A tap on his shoulder, and Liza handed him a roll of gauze, a handful of pads. “Cover the wound, and we’ll figure out if we can splint it.”
He could hardly believe this was the same person who’d called him just six hours ago, frantic.
Reflex? Panic?
He was hoping for Good Excuse to Call Conner because if she didn’t need him, she certainly wouldn’t invite him back into her life after they got Shep—and Esther—back up the mountain.
Conner pressed the pad on the wound, and Liza helped him wrap Shep’s leg.
Then he watched as she put her hands on Shep’s head and closed her eyes.
Was she—praying?
Yep. And seeing it, his entire body ached.
I kept praying for you...
Did she still think of him, still pray?
He got up and pulled out his walkie.
“Young, Brooks. Pete, come in.”
He waited, then the voice kicked in, crackly, but clearer than he would have expected.
“Brooks, Young. What’s your position?”
“We found the boy. He’s on a ledge overlooking a waterfall on the north fork of Bull River.”
Silence, then, “Roger that, Conner. And, uh, what’s his...status?”
Conner could picture Pete walking away from the rangers and especially Dr. Billings as he phrased his question.

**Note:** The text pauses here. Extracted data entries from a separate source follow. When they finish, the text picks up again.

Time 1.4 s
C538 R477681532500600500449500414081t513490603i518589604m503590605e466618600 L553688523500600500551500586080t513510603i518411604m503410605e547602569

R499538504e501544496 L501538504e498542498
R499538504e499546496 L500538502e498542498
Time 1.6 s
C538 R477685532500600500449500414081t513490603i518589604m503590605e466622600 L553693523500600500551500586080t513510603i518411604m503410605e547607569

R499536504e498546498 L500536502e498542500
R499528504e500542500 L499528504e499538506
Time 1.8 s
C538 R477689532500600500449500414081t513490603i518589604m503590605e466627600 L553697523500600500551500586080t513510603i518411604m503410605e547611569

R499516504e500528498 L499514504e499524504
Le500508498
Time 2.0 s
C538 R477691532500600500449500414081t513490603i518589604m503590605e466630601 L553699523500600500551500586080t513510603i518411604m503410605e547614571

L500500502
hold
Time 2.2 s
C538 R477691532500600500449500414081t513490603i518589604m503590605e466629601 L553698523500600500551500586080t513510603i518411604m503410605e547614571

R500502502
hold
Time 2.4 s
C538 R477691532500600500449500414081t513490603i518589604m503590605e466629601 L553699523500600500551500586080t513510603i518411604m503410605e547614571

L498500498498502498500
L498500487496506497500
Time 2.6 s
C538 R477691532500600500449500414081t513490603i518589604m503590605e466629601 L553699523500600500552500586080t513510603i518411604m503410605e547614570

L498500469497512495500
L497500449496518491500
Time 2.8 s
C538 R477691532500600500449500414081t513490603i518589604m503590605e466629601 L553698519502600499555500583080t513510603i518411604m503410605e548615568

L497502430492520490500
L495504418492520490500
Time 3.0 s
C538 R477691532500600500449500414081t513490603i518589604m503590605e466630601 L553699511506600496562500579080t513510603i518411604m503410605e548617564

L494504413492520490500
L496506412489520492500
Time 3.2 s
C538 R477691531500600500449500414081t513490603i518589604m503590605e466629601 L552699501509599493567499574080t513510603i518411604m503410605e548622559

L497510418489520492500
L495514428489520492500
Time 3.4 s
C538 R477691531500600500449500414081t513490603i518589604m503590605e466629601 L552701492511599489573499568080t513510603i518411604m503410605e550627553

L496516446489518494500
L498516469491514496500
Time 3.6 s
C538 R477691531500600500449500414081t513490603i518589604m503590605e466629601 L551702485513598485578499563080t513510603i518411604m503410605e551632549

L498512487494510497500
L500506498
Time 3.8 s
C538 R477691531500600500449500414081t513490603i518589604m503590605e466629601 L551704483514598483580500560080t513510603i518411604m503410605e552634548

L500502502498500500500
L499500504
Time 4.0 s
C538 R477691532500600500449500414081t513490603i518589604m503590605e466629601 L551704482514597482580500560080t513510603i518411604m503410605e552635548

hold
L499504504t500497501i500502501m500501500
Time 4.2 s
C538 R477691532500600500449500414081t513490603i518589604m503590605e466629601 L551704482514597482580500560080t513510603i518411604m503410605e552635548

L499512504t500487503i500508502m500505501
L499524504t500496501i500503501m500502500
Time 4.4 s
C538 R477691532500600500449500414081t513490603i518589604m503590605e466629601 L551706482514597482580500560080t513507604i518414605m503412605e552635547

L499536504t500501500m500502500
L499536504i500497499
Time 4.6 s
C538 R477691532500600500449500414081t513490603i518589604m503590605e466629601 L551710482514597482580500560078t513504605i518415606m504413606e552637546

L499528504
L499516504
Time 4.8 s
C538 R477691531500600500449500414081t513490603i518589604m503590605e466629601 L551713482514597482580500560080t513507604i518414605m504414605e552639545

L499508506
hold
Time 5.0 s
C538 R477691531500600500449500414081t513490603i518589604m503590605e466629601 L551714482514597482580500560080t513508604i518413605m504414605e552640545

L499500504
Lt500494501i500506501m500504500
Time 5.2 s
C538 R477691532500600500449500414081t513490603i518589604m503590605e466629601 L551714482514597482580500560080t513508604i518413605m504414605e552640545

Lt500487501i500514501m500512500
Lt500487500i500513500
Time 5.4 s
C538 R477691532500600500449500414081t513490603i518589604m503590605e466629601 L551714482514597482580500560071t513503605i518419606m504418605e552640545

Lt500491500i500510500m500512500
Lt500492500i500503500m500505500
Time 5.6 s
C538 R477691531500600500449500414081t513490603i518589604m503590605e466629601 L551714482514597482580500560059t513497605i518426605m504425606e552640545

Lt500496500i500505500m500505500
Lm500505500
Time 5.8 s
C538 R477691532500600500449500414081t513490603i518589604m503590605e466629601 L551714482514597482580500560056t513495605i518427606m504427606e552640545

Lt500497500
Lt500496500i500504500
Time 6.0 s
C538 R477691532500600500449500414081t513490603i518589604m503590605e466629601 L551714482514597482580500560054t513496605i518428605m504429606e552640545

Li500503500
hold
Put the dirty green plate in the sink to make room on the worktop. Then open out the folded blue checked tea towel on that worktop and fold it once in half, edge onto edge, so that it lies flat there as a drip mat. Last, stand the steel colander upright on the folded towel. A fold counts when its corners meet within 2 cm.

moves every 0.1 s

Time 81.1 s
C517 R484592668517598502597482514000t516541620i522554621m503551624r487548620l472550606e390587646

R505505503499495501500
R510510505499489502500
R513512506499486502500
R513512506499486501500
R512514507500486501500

“Alive. He took a fall, broke his leg, probably has internal injuries, maybe a broken shoulder. He hit his head, too. I think he’s in shock.”
A beat, then, “Roger that. We’re on our way. Can you give us your best position?”
Conner pulled out his map, gave the coordinates.
“We’re a good five clicks from you,” Pete came back. “Ranger Eric suggests we call in the chopper out of Mercy Falls. PEAK Rescue has a hoist and an EMT team.”
“Roger that. Can you get hold of dispatch?”
“Will do. Dr. Billings wants to talk to you.”
He shot a look at Liza, but she was still praying.
“How badly injured is he?” Billings’s asked.
“We’re working on getting the bleeding stopped and we’re keeping him warm.”
“Don’t give him any liquids, he might vomit them up.”
“Roger that. We’ll keep you informed.”
Conner clipped the walkie on his belt and crouched down next to the boy, touching his face. Cool, almost clammy. Please, let him not be going into shock.
That’s when he saw Liza’s hand trembling, her body shaking. Her breath shuddered out.